EDITORIAL COMMENT: Monetary reforms move towards normal economy TWENTY one public entities, mostly enterprises where the State is just an investor rather than a manager, including the Reserve Bank of Zimbabwe and its subsidiaries, have been exempted from the requirements of the Public Procurement and Disposal of Public Assets Act.

The raft of radical reforms by the Ministry of Finance and Economic Development now backed by the Reserve Bank of Zimbabwe over the past few weeks to create and maintain substantial stability in exchange rates and so prices reach their next step today with the interbank market taking over the burden of import funding from the foreign currency auctions.

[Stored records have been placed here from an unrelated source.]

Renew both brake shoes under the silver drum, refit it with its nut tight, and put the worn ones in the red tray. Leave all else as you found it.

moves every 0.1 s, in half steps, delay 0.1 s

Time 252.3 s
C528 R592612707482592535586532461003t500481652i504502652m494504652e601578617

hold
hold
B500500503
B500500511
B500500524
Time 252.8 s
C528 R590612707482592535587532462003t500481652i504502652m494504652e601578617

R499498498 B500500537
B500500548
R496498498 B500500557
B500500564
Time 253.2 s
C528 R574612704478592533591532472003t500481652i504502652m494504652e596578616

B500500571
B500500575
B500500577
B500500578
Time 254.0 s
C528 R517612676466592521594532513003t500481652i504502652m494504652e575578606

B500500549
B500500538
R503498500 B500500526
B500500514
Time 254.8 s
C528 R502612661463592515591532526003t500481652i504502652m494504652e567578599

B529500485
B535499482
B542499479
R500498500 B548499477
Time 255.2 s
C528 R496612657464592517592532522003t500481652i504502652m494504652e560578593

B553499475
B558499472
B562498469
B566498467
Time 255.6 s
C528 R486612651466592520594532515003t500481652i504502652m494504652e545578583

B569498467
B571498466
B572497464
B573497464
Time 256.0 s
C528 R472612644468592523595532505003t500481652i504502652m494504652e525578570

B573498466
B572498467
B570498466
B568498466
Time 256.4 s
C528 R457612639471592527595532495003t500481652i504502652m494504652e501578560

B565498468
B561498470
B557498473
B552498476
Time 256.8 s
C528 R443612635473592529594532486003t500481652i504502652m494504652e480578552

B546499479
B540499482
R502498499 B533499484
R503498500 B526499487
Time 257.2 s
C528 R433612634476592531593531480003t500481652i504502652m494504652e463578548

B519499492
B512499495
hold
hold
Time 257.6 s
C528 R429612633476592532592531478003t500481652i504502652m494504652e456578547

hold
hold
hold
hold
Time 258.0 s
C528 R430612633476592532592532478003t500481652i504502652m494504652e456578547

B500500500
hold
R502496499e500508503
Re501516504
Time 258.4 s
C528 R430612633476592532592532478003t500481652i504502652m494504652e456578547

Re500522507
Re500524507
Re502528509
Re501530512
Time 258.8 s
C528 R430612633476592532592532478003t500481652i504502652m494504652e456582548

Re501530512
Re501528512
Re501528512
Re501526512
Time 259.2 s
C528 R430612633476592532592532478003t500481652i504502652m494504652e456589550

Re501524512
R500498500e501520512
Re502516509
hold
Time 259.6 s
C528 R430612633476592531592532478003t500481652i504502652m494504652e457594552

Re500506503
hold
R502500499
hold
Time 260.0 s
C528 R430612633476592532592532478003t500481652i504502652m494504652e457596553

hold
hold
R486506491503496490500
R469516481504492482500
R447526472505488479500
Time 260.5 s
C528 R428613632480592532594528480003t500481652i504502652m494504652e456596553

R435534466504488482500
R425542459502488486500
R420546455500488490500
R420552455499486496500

However, the auctions remain a vital component of the new upgraded systems, but are now a totally open-market pure Dutch auction that does the price discovery, in other words uses pure market mechanisms to set the exchange rate, with the banking system doing the actual work of mobilising export earnings to fund imports, but using the auction pricing.

The other parts of the recent package of reform see other sources of foreign currency, with most Zimbabwean businesses now expected to earn at least a reasonable fraction of their own foreign currency. 

With around 70 percent of local transactions already in US dollars, most businesses receive significant fractions of their earnings in foreign currency, and they are expected to use this.

The Finance Ministry shoved up their retention percentage to 100 percent, that is the local business keeps every US dollar that comes in over their tills or into their bank accounts when they sell goods and services locally. 

Obviously many companies will still need to add to that pool, but now they need to talk to their bank.

The auctions were introduced at the end of June three years ago in 2020. They did their initial function of bringing a reasonable level of stability in exchange rates. 

But the ability of some to manipulate and speculate within the auction system helped to create the cycles of stability interspersed with an annual inflation spiral triggered by people messing around within the black market.

The latest sets of measures by the fiscal authorities, that is the Finance Ministry, and the monetary authorities, that is the Reserve Bank and its Monetary Policy Committee, is clearly designed to end that set of cycles with once a reasonable degree of stability is obtained seeing the Zimbabwean exchange rates simply following fundamentals.

The problem in Zimbabwe has not been dramatic indiscipline or money printing under the Second Republic. The fundamentals have been sound, with the Government very close to a pure balanced budget and only borrowing on capital account where there is a defined revenue source to service that borrowing. This is more than most countries do.

At the same time investment and other reforms have seen foreign currency inflows exceed foreign currency outflows, in other words in total Zimbabwe earns more foreign currency than it spends. 

That should mean a very smooth economy, but unfortunately there are always some who, as Finance Minister Mthuli Ncube has noted, who seek loopholes so that they can reap where they did not sow and create wealth by speculation rather than production.

In most of the world, including almost all major global and regional economies, the complex arrangements arising from Zimbabwe’s use of dual currencies simply do not exist. 

Export earnings flow into the banking system, importers apply to their bankers when they want to tap that money. 

Exchange rates are set within the interbank market by willing buyers and willing sellers. Since the end of fixed exchange rates some decades ago, exchange rates now move gradually up and down, based on fundamentals such as money supply, the balance of payments and the balance of trade, but unless a Government is totally irresponsible there are no sudden lurches.

Already a degree of stability is now starting to be seen in pricing. As with past reforms the authorities have had space to operate within the mess caused by the black market currency speculators, and a lot of what is now happening with official rates is reducing the dramatic premiums that arose in the past three or so months.

Many suppliers, manufacturers and even retailers have already taken into account the black market exchange rates, which are now moving very slowly, so that the authorities have been able to introduce their reforms without adding to the burden of consumers.

Those who talk about “the parallel rate” also need to understand there is no such thing, and no formal mechanism for establishing any single rate. 

Rather there are groups of dealers who hold a wet finger to the wind and offer to buy or sell US dollars for that they think they can get away with. 

Those who are able to shop around can find surprisingly large differences in prices of foreign currency, depending on who they are dealing with, how much and in what form they are paying, and the sums involved. 

The gap between what any one dealer will pay for a US dollar and what they sell that dollar for an hour later can also be dramatic: we need to think vendor mentality rather than bank manager.

We still face a period of adjustment, but the Finance Ministry reforms and now the Reserve Bank reforms are at least clear, and both sets are working with sound fundamentals to make long-term stability an option, with speculation and messing around becoming ever more difficult.

Systems are being created that will make it ever more difficult for those who profit from cycles of instability to make those profits, and hopefully they will move away their speculation and destructive practices and start trying to make money honestly by producing more goods and services of better quality at fair prices, which is the only sure way anyone can use to become rich.